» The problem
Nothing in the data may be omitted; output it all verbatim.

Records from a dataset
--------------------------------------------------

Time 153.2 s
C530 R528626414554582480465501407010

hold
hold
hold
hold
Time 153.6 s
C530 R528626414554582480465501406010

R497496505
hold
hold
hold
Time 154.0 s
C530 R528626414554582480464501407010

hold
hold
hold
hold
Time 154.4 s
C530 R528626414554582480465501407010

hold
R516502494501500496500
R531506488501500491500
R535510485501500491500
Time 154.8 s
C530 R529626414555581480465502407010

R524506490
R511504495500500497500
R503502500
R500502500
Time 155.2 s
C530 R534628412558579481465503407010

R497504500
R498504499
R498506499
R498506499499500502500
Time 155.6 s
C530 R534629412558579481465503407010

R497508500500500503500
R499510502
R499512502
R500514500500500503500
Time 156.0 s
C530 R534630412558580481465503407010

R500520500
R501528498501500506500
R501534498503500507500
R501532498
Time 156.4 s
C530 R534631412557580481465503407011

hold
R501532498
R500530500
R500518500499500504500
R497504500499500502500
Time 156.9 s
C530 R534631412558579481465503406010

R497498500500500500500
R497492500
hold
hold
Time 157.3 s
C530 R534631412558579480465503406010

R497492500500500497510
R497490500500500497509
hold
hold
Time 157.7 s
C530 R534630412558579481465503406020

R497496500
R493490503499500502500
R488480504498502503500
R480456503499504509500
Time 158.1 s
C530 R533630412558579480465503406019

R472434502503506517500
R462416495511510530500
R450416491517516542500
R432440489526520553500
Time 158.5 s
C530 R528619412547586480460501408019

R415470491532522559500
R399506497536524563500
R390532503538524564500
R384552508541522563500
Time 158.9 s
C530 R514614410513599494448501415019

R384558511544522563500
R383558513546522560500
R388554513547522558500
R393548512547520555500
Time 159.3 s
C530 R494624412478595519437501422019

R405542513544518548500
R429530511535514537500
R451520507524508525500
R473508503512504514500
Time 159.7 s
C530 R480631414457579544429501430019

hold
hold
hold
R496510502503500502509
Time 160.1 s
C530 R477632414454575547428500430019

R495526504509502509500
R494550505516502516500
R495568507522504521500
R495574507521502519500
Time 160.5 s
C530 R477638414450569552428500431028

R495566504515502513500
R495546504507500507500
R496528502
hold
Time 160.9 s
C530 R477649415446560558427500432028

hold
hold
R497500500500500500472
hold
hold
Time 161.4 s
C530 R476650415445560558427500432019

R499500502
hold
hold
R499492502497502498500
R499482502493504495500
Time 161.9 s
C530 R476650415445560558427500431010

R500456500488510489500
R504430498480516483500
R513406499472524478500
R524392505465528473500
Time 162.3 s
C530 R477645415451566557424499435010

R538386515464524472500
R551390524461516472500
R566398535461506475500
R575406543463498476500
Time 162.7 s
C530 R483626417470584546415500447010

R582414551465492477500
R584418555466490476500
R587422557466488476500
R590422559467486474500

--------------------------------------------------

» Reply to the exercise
Time 153.2 s
C530 R528626414554582480465501407010

hold
hold
hold
hold
Time 153.6 s
C530 R528626414554582480465501406010

R497496505
hold
hold
hold
Time 154.0 s
C530 R528626414554582480464501407010

hold
hold
hold
hold
Time 154.4 s
C530 R528626414554582480465501407010

hold
R516502494501500496500
R531506488501500491500
R535510485501500491500
Time 154.8 s
C530 R529626414555581480465502407010

R524506490
R511504495500500497500
R503502500
R500502500
Time 155.2 s
C530 R534628412558579481465503407010

R497504500
R498504499
R498506499
R498506499499500502500
Time 155.6 s
C530 R534629412558579481465503407010

R497508500500500503500
R499510502
R499512502
R500514500500500503500
Time 156.0 s
C530 R534630412558580481465503407010

R500520500
R501528498501500506500
R501534498503500507500
R501532498
Time 156.4 s
C530 R534631412557580481465503407011

hold
R501532498
R500530500
R500518500499500504500
R497504500499500502500
Time 156.9 s
C530 R534631412558579481465503406010

R497498500500500500500
R497492500
hold
hold
Time 157.3 s
C530 R534631412558579480465503406010

R497492500500500497510
R497490500500500497509
hold
hold
Time 157.7 s
C530 R534630412558579481465503406020

R497496500
R493490503499500502500
R488480504498502503500
R480456503499504509500
Time 158.1 s
C530 R533630412558579480465503406019

R472434502503506517500
R462416495511510530500
R450416491517516542500
R432440489526520553500
Time 158.5 s
C530 R528619412547586480460501408019

R415470491532522559500
R399506497536524563500
R390532503538524564500
R384552508541522563500
Time 158.9 s
C530 R514614410513599494448501415019

R384558511544522563500
R383558513546522560500
R388554513547522558500
R393548512547520555500
Time 159.3 s
C530 R494624412478595519437501422019

R405542513544518548500
R429530511535514537500
R451520507524508525500
R473508503512504514500
Time 159.7 s
C530 R480631414457579544429501430019

hold
hold
hold
R496510502503500502509
Time 160.1 s
C530 R477632414454575547428500430019

R495526504509502509500
R494550505516502516500
R495568507522504521500
R495574507521502519500
Time 160.5 s
C530 R477638414450569552428500431028

R495566504515502513500
R495546504507500507500
R496528502
hold
Time 160.9 s
C530 R477649415446560558427500432028

hold
hold
R497500500500500500472
hold
hold
Time 161.4 s
C530 R476650415445560558427500432019

R499500502
hold
hold
R499492502497502498500
R499482502493504495500
Time 161.9 s
C530 R476650415445560558427500431010

R500456500488510489500
R504430498480516483500
R513406499472524478500
R524392505465528473500
Time 162.3 s
C530 R477645415451566557424499435010

R538386515464524472500
R551390524461516472500
R566398535461506475500
R575406543463498476500
Time 162.7 s
C530 R483626417470584546415500447010

R582414551465492477500
R584418555466490476500
R587422557466488476500
R590422559467486474500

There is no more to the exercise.